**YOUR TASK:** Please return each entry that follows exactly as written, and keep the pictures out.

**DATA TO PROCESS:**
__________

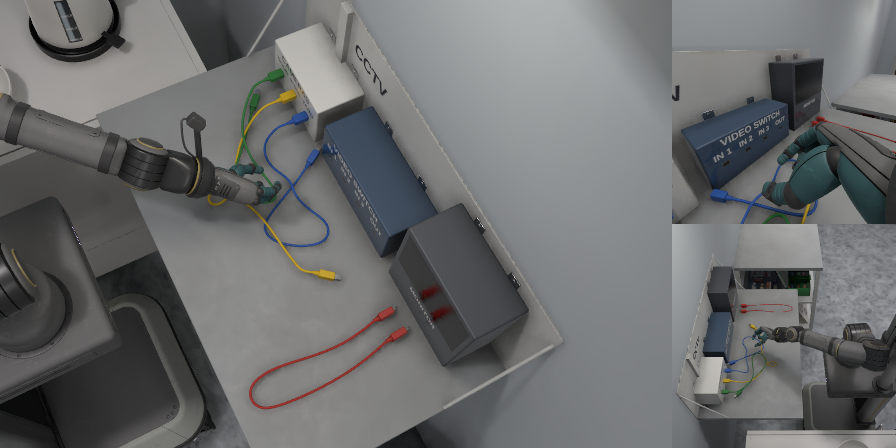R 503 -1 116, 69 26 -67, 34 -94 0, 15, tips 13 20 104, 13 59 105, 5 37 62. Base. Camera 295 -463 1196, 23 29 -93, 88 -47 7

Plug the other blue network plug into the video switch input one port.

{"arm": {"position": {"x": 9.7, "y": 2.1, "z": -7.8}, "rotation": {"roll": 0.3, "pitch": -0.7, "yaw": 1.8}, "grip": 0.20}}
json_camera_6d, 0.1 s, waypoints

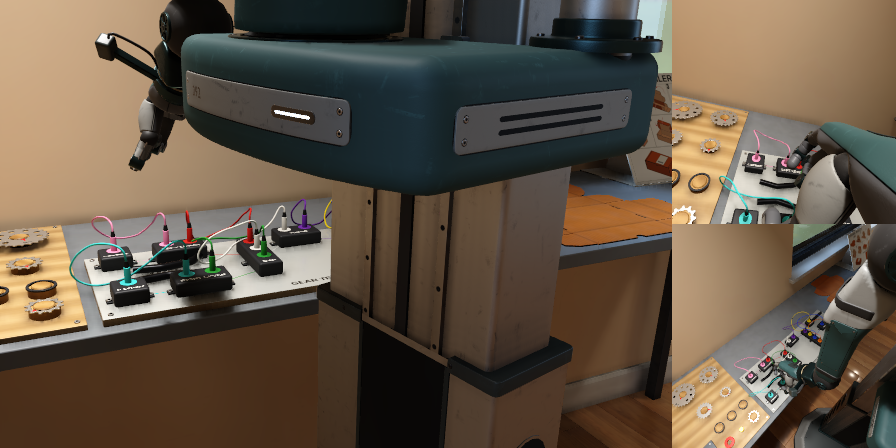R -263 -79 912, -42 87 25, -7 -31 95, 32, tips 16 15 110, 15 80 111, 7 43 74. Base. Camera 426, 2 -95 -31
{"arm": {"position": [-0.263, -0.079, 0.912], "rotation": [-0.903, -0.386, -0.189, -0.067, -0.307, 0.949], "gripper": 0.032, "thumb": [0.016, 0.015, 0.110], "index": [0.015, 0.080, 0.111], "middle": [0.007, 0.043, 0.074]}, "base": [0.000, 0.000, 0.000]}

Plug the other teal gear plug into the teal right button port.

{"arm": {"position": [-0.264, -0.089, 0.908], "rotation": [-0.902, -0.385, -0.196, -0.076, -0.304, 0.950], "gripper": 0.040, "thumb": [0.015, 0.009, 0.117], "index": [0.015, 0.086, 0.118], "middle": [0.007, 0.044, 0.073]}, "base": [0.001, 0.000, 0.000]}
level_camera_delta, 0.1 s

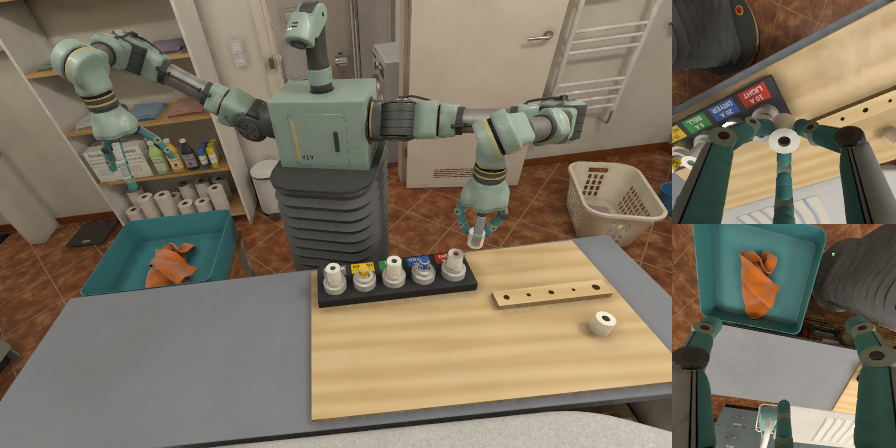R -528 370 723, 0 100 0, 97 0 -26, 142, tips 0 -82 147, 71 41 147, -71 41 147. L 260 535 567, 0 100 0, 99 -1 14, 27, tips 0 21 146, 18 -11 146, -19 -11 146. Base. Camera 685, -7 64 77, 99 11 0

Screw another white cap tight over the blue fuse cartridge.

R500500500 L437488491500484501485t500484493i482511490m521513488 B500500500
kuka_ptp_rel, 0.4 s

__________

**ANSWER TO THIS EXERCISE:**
R 503 -1 116, 69 26 -67, 34 -94 0, 15, tips 13 20 104, 13 59 105, 5 37 62. Base. Camera 295 -463 1196, 23 29 -93, 88 -47 7

Plug the other blue network plug into the video switch input one port.

{"arm": {"position": {"x": 9.7, "y": 2.1, "z": -7.8}, "rotation": {"roll": 0.3, "pitch": -0.7, "yaw": 1.8}, "grip": 0.20}}
json_camera_6d, 0.1 s, waypoints

R -263 -79 912, -42 87 25, -7 -31 95, 32, tips 16 15 110, 15 80 111, 7 43 74. Base. Camera 426, 2 -95 -31
{"arm": {"position": [-0.263, -0.079, 0.912], "rotation": [-0.903, -0.386, -0.189, -0.067, -0.307, 0.949], "gripper": 0.032, "thumb": [0.016, 0.015, 0.110], "index": [0.015, 0.080, 0.111], "middle": [0.007, 0.043, 0.074]}, "base": [0.000, 0.000, 0.000]}

Plug the other teal gear plug into the teal right button port.

{"arm": {"position": [-0.264, -0.089, 0.908], "rotation": [-0.902, -0.385, -0.196, -0.076, -0.304, 0.950], "gripper": 0.040, "thumb": [0.015, 0.009, 0.117], "index": [0.015, 0.086, 0.118], "middle": [0.007, 0.044, 0.073]}, "base": [0.001, 0.000, 0.000]}
level_camera_delta, 0.1 s

R -528 370 723, 0 100 0, 97 0 -26, 142, tips 0 -82 147, 71 41 147, -71 41 147. L 260 535 567, 0 100 0, 99 -1 14, 27, tips 0 21 146, 18 -11 146, -19 -11 146. Base. Camera 685, -7 64 77, 99 11 0

Screw another white cap tight over the blue fuse cartridge.

R500500500 L437488491500484501485t500484493i482511490m521513488 B500500500
kuka_ptp_rel, 0.4 s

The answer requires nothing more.